In this study, we look at the FS-MTD in the following form

$$\begin{array}{c}i{\mathcal{M}}_{k,t}^{\delta ,\beta }\mathcal{U}+{\theta }_1{\mathcal{U}}_{xx}+{\theta }_2\mathcal{UV}=0,\hfill \\ {\theta }_3{\mathcal{V}}_y={\theta }_4{\left({\left|\mathcal{U}\right|}^2\right)}_x,\hfill \end{array}$$

(1)

where $\mathcal{V}=\mathcal{V}(x,y,t)$ and $\mathcal{U}=\mathcal{U}(x,y,t)$ are complex functions, and ${\theta }_1,{\theta }_2,{\theta }_3$ and ${\theta }_4$ are arbitrary constants. ${\mathcal{M}}_{k,t}^{\delta ,\beta }$ is the M-truncated derivative operator for $\delta \in (0,1],$ and $\beta >0$, and will be defined in the next section. If we put $\delta =1,\beta \to 0$, then we have the Fokas system (FS):

$$\begin{array}{c}i{\mathcal{U}}_t+{\theta }_1{\mathcal{U}}_{xx}+{\theta }_2\mathcal{UV}=0,\hfill \\ {\theta }_3{\mathcal{V}}_y={\theta }_4{\left({\left|\mathcal{U}\right|}^2\right)}_x.\hfill \end{array}$$

(2)

Fokas [12] and Shulman [13] introduced the 2 (FS) for examining NLSE in (2 + 1) dimensions. Due to the importance of FS (2), many authors have acquired the exact solutions by employing numerous techniques, such as Hirota’s bilinear method [14], extended rational sine-cosine and sinh-cosh methods [15], Jacobi elliptic function expansion [16], exp-function method [17], He’s frequency formulation method, variational method, tanh-function, and the simplified extended [18], generalized Kudryashov method [19].
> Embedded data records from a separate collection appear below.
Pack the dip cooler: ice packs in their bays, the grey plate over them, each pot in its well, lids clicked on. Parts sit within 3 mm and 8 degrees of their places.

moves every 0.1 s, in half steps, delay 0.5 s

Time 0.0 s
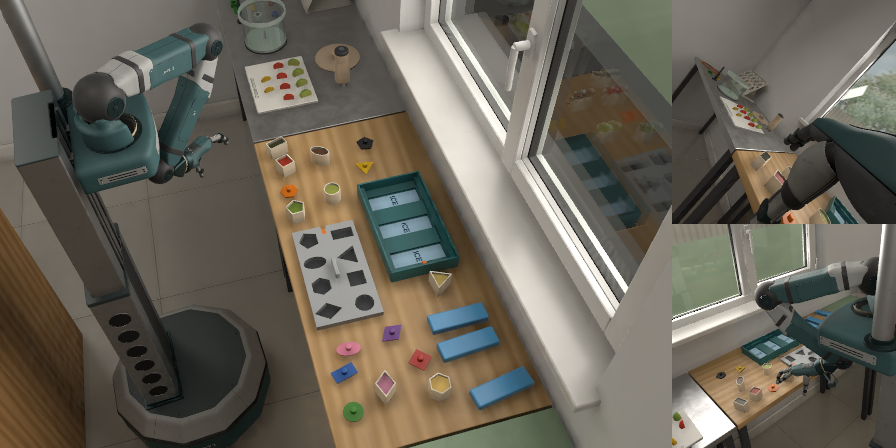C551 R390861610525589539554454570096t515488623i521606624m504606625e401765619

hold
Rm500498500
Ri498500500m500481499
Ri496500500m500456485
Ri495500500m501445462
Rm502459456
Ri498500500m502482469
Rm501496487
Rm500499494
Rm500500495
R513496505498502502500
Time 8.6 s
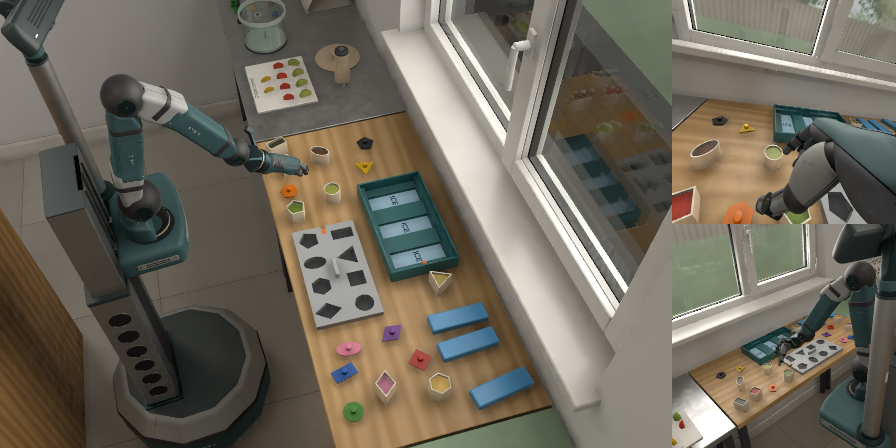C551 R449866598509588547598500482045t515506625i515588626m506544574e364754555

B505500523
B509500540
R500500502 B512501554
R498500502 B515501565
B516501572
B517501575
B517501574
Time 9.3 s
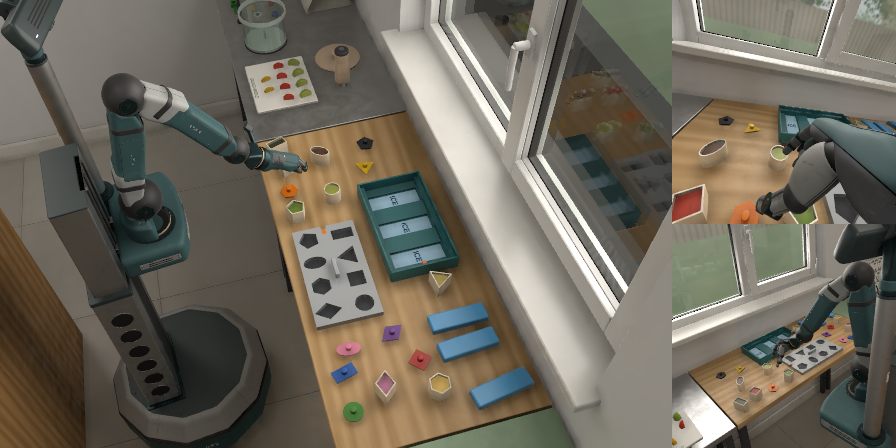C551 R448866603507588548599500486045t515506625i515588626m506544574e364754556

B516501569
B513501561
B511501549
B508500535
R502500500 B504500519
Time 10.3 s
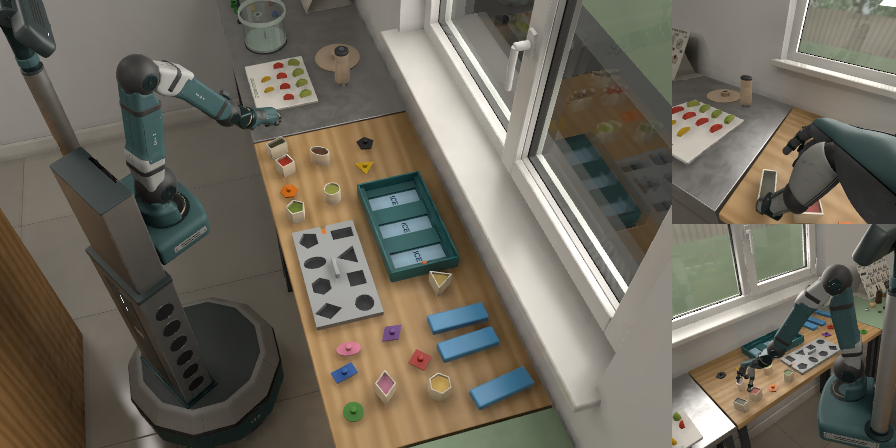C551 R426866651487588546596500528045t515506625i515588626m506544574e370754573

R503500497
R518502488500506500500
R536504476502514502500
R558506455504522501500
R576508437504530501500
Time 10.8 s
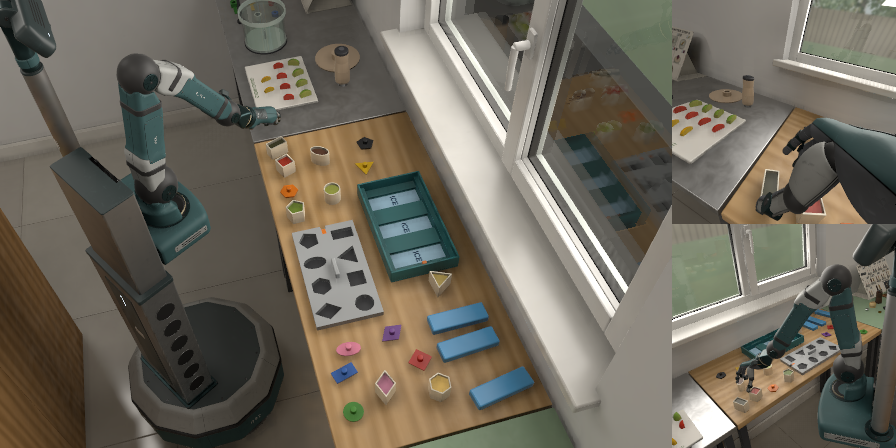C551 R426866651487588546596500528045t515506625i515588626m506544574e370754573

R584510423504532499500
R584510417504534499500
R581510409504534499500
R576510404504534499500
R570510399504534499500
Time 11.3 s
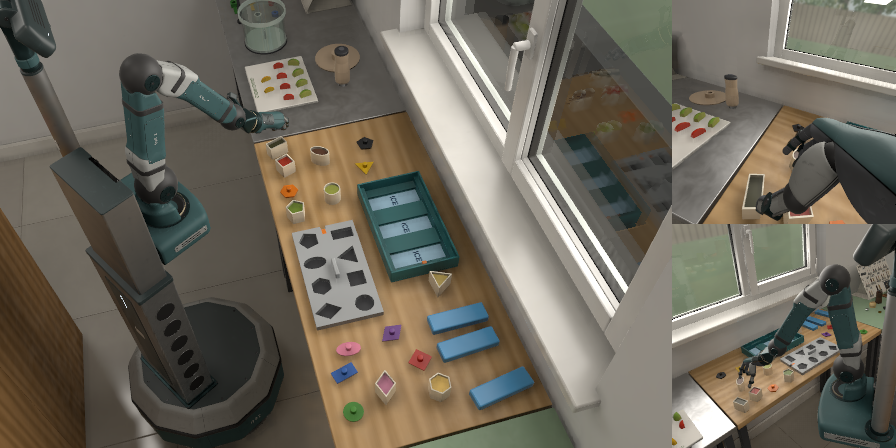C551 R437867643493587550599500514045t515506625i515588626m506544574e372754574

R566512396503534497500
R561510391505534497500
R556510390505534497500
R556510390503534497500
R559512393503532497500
Recently, there have been some studies about the obtained solutions of PDEs with MTD, for instance the Boiti–Leon–Manna–Pempinelli equation [20], Fokas equation [21], KdV equation [22], Kraenkel–Manna–Merle system [23], complex Ginzburg-Landau equation [24], Phi-4 equation [25], etc.

The goal of this research is to obtain the exact solutions of the FS-MTD (1). We utilize the extended $\mathcal{F}$-expansion method (EFE method) and Jacobi elliptic function method (JEF method) to obtain the solutions of FS-MTD (1). Since the Fokas system is utilized to explain nonlinear pulse transmission in monomode optical fibers, the attained solutions can be utilized for the analysis of a wide variety of crucial physical process. The dynamic behavior of the various obtained solutions are simulated in 3D and 2D in order to interpret the effects of MTD on the solutions.
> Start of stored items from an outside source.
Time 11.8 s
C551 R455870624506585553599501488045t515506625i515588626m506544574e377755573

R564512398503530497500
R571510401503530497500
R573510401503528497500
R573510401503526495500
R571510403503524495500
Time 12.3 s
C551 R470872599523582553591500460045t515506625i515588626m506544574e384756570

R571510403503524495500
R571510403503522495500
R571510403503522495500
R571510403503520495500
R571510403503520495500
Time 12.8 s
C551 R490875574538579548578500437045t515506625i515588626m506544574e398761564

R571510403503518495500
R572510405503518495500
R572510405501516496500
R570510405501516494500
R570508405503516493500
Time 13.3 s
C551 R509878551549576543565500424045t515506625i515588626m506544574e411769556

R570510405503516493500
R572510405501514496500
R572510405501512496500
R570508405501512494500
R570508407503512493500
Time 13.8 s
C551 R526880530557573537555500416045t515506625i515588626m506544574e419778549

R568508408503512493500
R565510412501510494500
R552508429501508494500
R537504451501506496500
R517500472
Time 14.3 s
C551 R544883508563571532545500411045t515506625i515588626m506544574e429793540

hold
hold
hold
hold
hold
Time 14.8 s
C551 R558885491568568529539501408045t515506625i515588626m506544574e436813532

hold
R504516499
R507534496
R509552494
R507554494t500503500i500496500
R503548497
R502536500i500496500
The paper has the following structure: Next, we identify MTD and describe its features. In Section 3, we find the wave equation for the FS-MTD (1). After then, we employ two various methods to attain the exact solutions of FS-MTD (1) in Section 4, while the impact of MTD on the solution of FS-MTD (1) is investigated in Section 5. Finally, the conclusion of the paper is provided.

2. M-Truncated Derivative

Many authors have presented different types of fractional derivatives. Those offered by Riemann–Liouville, Riesz, Erdelyi, and Hadamard and Caputo [26,27,28,29], are the most popular. Classical derivative rules, including the quotient rule, chain rule, and product rule, cannot be applied to the huge variety of fractional derivative forms. In recent years, Sousa et al. [30] have suggested a novel derivative known as MTD.

Definition 1.

If $\phi :[0,\infty )\to \mathbb{R}$ then the MTD of order $\delta \in (0,1]$ is known as

$${\mathcal{M}}_{k,t}^{\delta ,\beta }\phi \left(t\right)=\underset{h\to 0}{lim}\frac{\phi \left(t{\mathcal{E}}_{k,\beta }\left(h{t}^{-\delta }\right)\right)-\phi \left(t\right)}{h},\mathit{for}t>0,$$

where ${\mathcal{E}}_{k,\beta }$ is known as

$${\mathcal{E}}_{k,\beta }\left(z\right)=\sum _{j=0}^k\frac{z^j}{\Gamma (j\beta +1)},$$

for $\beta >0$, $z\in \mathbb{C}$ and Γ is a gamma function.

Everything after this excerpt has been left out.